To retrieve your TRM request:
- Go to the ‘Term processing’
menu and click on the ‘Term Recognition Module (TRM)’ tab. - Switch to the ‘Retrieve TRM requests’ tab.
- Click the ‘Show more’
button to see more details about your request. You can cancel your request at any time by clicking on the red cross icon. Results will be retrieved up to the moment of the cancellation (those already retrieved will appear in green, while the unprocessed ones will appear in red and marked as failed). - When the results have been retrieved, download the output files via the dedicated buttons, either one by one
or all together
.
Multiple termbases belonging to the same project can be downloaded at the same time (parallel individual downloads). Depending on your browser settings, the multiple download might be blocked. In that case, you need to enable the pop-up from your browser. After clicking on the ‘Download all’button, click on the red icon appearing in the address bar. Depending on your preferences, you might want to make sure that your download settings are not set to ‘Ask every time where to save the file before downloading’. |
In case your TRM request fails:
- Check your source file (particularly its length), apply the filters again, and resubmit the request. You can schedule longer documents or divide them into smaller pieces (maximum 50 pages each) to avoid timeouts.
- If your request still fails, you can contact the IATE Team for help. Make sure that you copy the error details by clicking on the failed request and paste them into an email addressed to the IATE Team (iate@cdt.europa.eu).
USE HTML AS OUTPUT FORMAT
The HTML output file displays the source document with highlights over the matches available in IATE. Two highlight colours, orange and blue, are used in alternation, purely to make the results easier to read and analyse.

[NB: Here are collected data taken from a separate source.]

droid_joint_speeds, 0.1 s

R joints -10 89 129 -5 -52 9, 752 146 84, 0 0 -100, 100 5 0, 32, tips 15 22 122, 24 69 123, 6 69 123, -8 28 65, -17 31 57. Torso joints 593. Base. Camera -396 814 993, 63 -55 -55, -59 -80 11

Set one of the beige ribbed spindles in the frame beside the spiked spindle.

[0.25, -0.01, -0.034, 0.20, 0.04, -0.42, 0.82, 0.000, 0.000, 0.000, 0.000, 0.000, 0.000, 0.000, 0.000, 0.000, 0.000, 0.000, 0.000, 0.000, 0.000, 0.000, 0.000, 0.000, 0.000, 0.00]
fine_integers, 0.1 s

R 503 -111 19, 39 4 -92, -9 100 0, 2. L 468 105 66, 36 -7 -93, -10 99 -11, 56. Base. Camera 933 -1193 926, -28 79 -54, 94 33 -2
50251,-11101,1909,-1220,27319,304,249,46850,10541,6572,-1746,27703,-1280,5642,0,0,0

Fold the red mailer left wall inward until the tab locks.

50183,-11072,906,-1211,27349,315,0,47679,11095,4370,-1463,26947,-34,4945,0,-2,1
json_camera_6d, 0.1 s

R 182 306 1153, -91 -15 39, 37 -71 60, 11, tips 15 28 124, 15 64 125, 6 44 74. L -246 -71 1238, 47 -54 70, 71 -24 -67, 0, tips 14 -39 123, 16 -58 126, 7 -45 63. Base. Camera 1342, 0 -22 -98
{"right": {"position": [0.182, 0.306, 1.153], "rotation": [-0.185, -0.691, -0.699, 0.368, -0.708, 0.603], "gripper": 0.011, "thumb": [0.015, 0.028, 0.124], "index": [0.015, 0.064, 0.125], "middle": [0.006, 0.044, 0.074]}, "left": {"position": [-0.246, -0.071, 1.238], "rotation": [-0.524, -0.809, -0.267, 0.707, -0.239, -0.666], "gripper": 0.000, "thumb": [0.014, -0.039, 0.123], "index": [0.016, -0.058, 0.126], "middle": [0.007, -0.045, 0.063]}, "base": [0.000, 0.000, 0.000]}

- Click on a highlighted term to display the matching IATE entries with the target terms and their metadata.
- Click on the entry ID to open the full entry view in IATE in a new tab.
Search results are sorted just like a standard search. The system gives priority to primary entries, high-reliability target languages, and validated terms. It then lists non-lookup matches, followed by lookup matches (if you selected that option). Once downloaded, you can view the highlighted HTML file offline. |
ADDITIONAL INFORMATION ABOUT TRM
- All TRM requests are only available to download for 72 hours.
- IATE cached data for TRM are updated every three hours (all settings and outputs, except TRM retrievals where the n-gram option is selected, in which case the copy used is updated weekly).
- The following data are excluded from the retrievals:
- MUL and Latin data,
- two-character words,
- terms which only contain digits or digits with special characters, and
- raw entries.
- Deprecated, obsolete, unvalidated, and pre-IATE terms are included by default in the retrievals. Lookup forms are excluded by default. You can use the additional filters to change any of these parameters if needed.
- The sorting of results is similar to that in the standard search: priority is given to primary entries, maximum reliability across all TLs for the target language, validated target terms and non-lookup matches followed by lookup matches (if selected).
- Remember to filter out confidential data when distributing termbases to freelancers.
TRM is also available in standalone mode (offline) for processing sensitive documents. Please contact your central terminology service if you need additional information. |
(*) User GROUPs and access rights
Check below to see which IATE user groups can create term recognition requests:
| User group | Create TRM request |
|---|---|
| NON-LOGGED-IN USER | No |
| FREELANCE BASIC USER | Yes |
| INTERNAL LOGGED-IN USER (except LIMITED) | Yes |
The most common editable formats are accepted (i.e. Word, Excel, PowerPoint, editable PDF, RTF, HTML, XML, CSV, etc.).